I have read it. Bryce says that Fleming himself told him he ought to write his memoirs, as he'd had what Fleming considered a remarkable life.
Sad that, in order to sell his own memoirs, Bryce had to attach himself to his old friend's notoriety, but Fleming might have been pleased.
Still, it's an interesting read in its own right, as well as a valuable subjective account of some of the incidents that keep cropping up in the recent Fleming biopics. For instance, 'Goldeneye: The Life of Ian Fleming' depicts Bryce and Fleming enjoying a sun-drenched raft ride down a narrow river while in Jamaica on a mission to retrieve an Enigma encoder from a German U-boat. Actually, they were there to attend a conference and it rained the entire time (still, the way Bryce describes the oppressive downpour and his concern that Fleming would never return to the island creates an anecdote that reminds me of my feelings for my own summer retreat).

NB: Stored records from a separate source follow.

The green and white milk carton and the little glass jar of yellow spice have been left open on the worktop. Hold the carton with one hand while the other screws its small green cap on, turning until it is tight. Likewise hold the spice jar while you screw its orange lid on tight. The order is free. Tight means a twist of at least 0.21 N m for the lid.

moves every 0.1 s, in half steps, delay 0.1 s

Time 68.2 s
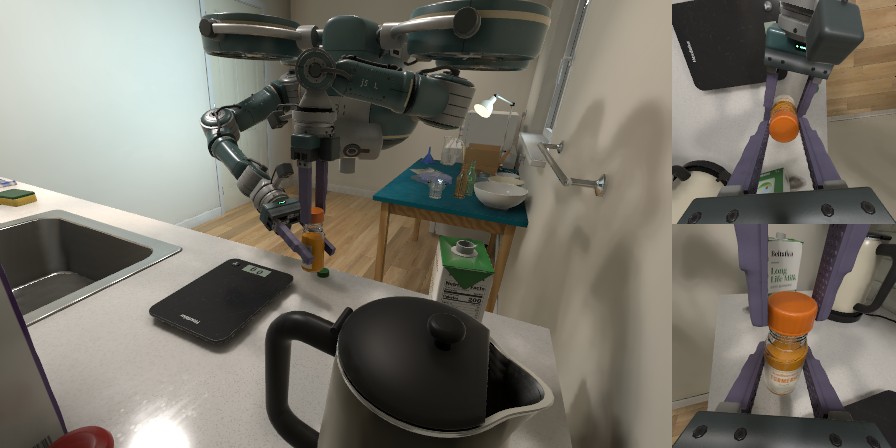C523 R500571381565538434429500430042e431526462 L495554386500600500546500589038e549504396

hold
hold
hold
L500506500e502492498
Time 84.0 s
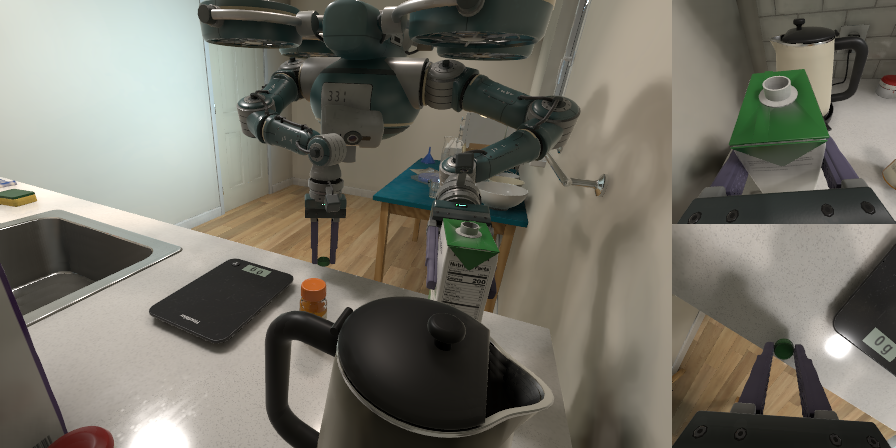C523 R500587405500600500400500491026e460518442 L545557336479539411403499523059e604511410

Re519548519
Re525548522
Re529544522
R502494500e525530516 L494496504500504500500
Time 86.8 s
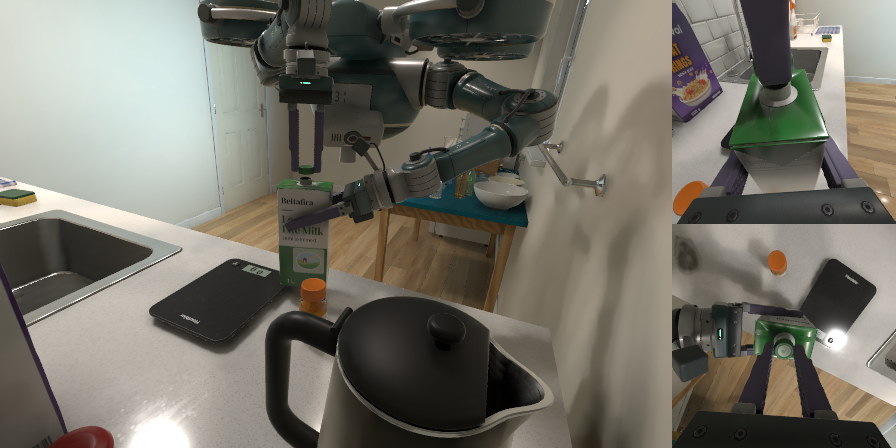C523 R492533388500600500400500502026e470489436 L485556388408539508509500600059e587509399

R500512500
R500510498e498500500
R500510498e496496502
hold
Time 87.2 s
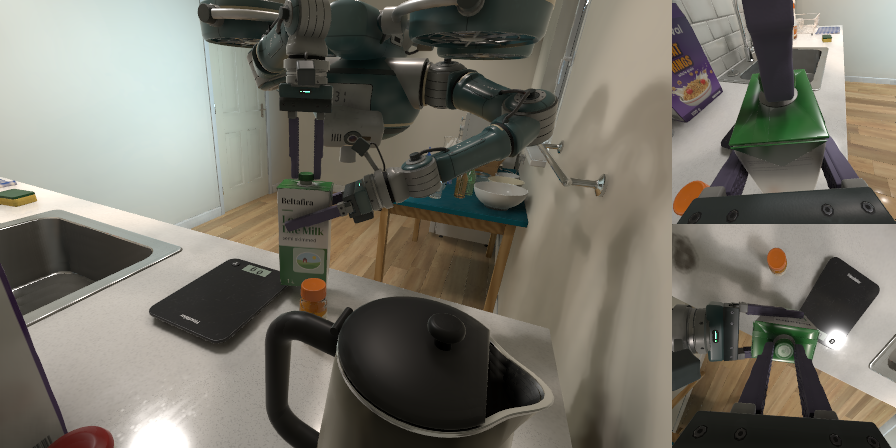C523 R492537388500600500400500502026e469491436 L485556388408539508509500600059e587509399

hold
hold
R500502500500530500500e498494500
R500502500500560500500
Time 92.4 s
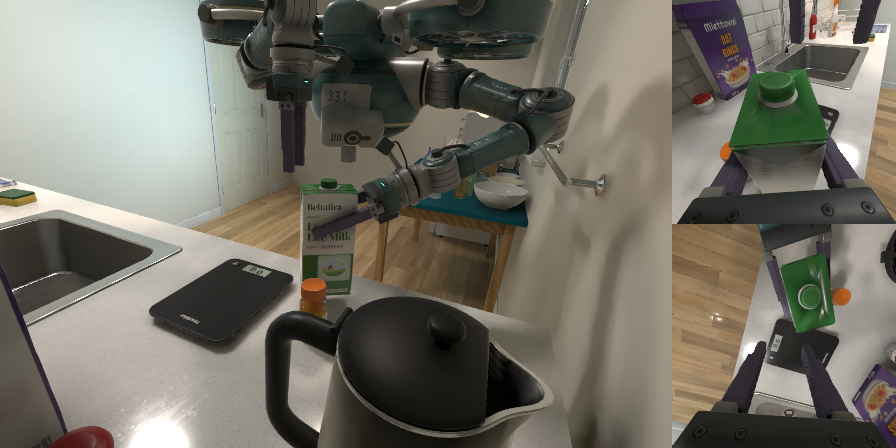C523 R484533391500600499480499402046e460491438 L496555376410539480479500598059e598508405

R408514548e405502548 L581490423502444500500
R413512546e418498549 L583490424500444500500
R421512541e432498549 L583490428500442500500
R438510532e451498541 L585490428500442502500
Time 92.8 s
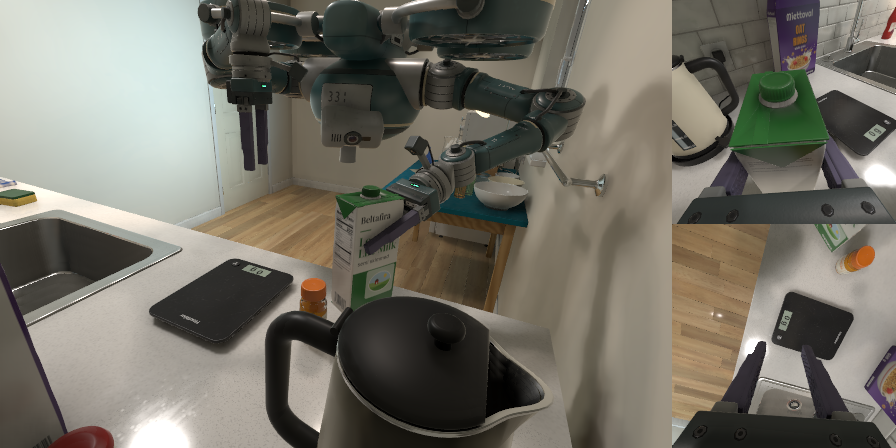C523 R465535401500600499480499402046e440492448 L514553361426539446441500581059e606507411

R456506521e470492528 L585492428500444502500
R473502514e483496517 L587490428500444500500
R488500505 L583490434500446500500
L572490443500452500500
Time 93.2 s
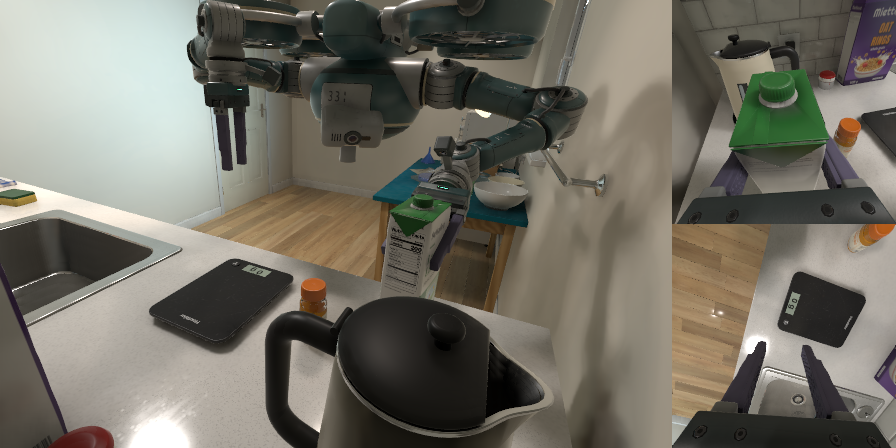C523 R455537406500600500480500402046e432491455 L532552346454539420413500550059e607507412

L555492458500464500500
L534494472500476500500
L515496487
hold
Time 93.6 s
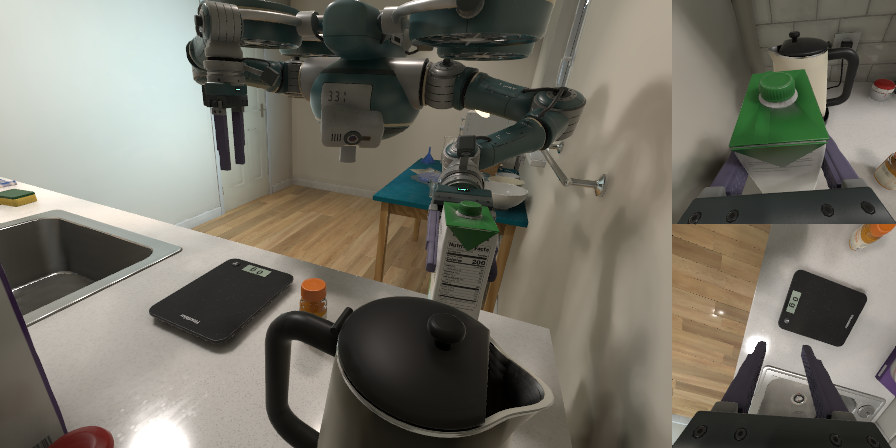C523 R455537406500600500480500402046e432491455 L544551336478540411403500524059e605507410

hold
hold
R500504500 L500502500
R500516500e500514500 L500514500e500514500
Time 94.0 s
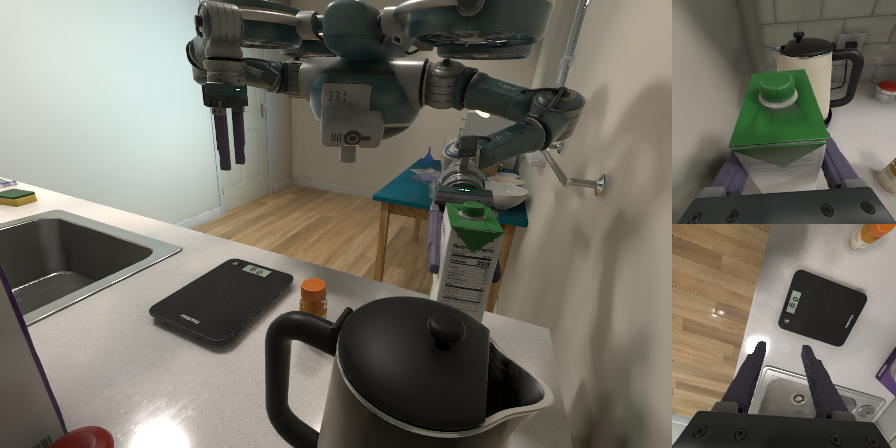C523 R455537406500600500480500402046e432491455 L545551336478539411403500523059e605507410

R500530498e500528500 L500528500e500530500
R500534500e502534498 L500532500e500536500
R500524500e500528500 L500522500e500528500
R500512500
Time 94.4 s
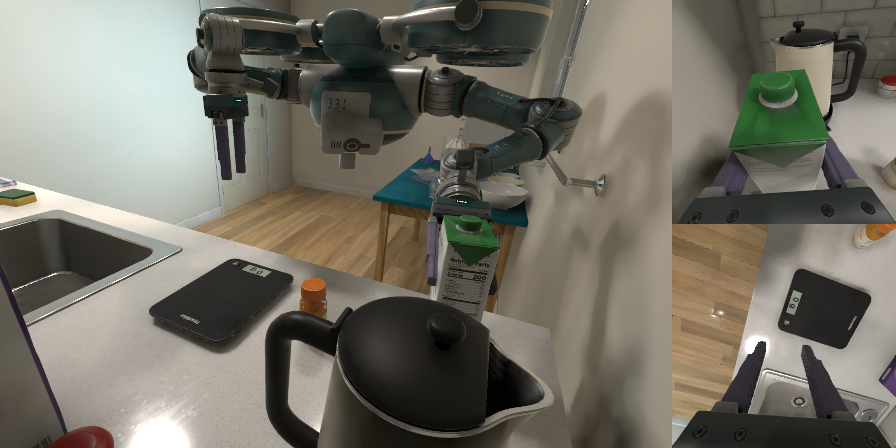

Bryce's account of the McClory copyright trial and its affects on Fleming are so subjective that the copy I read had a sticker attached to the frontispiece to remind readers that McClory won the right for Thunderball to be billed as based on a screenplay by Kevin McClory, Jack Whittingham and Ian Fleming.
Read it for Fleming and/or read it for Bryce. Either way it's an essential little volume for any OC collector.